Согласно о. И. Мейендорфу, Православие, якобы, учит, что Святые Православной Церкви, как правило, грубо нарушают Правило веры, и впадали даже в арианство, то есть не верили во Христа как Бога от Бога. Модернист-патролог утверждает: Церковь никогда не считала безгрешность условием признания кого-то святым… Половина всех средневековых византийских патриархов – тех, которые не были формально осуждены за ересь (!) – были причислены Церковью к лику святых.
О. И. Мейендорф настолько воодушевлен этой мыслью, что поднимается до обобщений: В нашем падшем мире полной свободы от заблуждений не существует, и в каком-то смысле люди даже «имеют право» на заблуждения. Еретические утверждения можно отыскать у любого св. отца. Но не существует и такого явления, как полный абсолютный еретик.

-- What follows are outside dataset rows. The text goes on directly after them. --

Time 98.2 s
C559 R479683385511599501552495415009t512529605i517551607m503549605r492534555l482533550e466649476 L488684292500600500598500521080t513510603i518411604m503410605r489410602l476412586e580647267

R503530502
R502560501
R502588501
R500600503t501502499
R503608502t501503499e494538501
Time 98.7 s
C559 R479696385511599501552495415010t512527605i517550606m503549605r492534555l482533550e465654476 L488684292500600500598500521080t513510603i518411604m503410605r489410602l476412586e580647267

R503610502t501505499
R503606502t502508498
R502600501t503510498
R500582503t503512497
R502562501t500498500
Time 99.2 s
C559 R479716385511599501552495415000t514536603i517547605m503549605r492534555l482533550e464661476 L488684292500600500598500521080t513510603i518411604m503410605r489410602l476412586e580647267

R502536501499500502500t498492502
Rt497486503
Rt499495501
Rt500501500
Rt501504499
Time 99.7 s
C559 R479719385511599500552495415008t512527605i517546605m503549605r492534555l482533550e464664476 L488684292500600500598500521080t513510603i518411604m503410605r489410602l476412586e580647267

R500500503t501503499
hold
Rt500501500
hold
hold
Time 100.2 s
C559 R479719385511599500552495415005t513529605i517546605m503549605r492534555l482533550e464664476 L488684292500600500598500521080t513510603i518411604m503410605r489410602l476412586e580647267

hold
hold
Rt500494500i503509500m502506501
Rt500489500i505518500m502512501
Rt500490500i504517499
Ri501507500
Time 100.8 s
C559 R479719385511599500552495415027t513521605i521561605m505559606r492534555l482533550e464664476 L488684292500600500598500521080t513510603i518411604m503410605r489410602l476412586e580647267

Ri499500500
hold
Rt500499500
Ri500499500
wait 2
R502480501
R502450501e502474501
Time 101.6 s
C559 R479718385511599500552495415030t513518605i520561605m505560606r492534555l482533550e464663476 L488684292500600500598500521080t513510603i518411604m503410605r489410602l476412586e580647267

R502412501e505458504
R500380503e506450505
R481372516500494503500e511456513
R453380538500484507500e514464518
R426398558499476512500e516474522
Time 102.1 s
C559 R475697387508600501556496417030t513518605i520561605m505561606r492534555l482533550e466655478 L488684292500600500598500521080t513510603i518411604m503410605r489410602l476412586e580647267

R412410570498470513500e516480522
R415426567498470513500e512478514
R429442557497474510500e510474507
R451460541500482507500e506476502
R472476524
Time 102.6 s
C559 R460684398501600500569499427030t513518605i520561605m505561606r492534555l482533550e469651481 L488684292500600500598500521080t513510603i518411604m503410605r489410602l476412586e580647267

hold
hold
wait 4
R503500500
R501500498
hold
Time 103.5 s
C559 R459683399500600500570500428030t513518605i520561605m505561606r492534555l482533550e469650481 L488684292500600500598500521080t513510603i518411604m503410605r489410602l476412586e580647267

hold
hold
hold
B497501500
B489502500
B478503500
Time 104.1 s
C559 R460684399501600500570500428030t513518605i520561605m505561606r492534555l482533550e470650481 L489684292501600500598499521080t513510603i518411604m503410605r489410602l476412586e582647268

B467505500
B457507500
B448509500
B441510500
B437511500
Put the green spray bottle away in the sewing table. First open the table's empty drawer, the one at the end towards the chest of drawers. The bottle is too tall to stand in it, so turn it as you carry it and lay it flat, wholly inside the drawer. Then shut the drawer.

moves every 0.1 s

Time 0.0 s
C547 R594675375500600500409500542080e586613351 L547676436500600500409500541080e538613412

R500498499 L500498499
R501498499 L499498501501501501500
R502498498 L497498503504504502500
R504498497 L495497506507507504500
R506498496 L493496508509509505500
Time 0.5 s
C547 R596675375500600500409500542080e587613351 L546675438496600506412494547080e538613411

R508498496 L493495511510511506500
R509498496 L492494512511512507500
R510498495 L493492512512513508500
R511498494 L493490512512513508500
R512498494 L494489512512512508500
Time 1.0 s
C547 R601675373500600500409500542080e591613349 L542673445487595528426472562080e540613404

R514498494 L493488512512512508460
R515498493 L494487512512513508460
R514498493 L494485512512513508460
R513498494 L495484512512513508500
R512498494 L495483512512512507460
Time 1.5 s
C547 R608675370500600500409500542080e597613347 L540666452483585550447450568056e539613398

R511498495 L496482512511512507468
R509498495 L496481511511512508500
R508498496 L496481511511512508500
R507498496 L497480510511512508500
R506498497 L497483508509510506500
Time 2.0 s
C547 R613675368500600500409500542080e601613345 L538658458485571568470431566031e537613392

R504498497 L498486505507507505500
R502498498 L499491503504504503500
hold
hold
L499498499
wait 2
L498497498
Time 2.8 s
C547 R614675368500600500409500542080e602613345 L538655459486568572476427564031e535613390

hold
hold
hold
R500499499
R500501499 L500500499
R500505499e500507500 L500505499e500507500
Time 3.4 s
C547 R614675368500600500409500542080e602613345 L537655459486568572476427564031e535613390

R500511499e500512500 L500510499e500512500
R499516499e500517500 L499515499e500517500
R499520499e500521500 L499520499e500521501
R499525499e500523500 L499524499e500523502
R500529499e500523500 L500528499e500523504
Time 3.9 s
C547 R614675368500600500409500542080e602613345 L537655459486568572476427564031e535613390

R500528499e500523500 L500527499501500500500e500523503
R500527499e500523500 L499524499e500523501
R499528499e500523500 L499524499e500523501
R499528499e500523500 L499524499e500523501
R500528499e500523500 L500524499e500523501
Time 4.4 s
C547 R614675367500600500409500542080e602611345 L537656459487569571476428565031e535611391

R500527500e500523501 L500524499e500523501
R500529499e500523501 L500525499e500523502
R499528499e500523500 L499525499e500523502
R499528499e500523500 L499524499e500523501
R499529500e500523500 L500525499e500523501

Архиеп. Иоанн (Шаховской) развивает ту же мысль: Можно сказать, что нет на земле совершенно православных людей, но что частично православны и сами так называемые православные и те, кто не считает себя в православии, но считает во Христовой Церкви и жизнью живет о Христе. Архиеп. Иоанн утверждает: Ошибочно думать, что все православные суть действительно не сектанты и что все сектанты суть действительно не православные. Не всякий православный по имени таков по духу, и не всякий сектант по имени таков по духу.
Вполне закономерно, что если для модернистов Святые Учителя Церкви, как правило, погрешают в вере, то еретики, как правило, высказывают православные догматические истины.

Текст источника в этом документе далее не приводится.